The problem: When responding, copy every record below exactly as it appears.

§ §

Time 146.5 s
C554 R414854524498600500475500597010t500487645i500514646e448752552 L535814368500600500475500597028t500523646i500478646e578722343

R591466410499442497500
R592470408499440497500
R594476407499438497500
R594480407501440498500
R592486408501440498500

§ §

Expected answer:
Time 146.5 s
C554 R414854524498600500475500597010t500487645i500514646e448752552 L535814368500600500475500597028t500523646i500478646e578722343

R591466410499442497500
R592470408499440497500
R594476407499438497500
R594480407501440498500
R592486408501440498500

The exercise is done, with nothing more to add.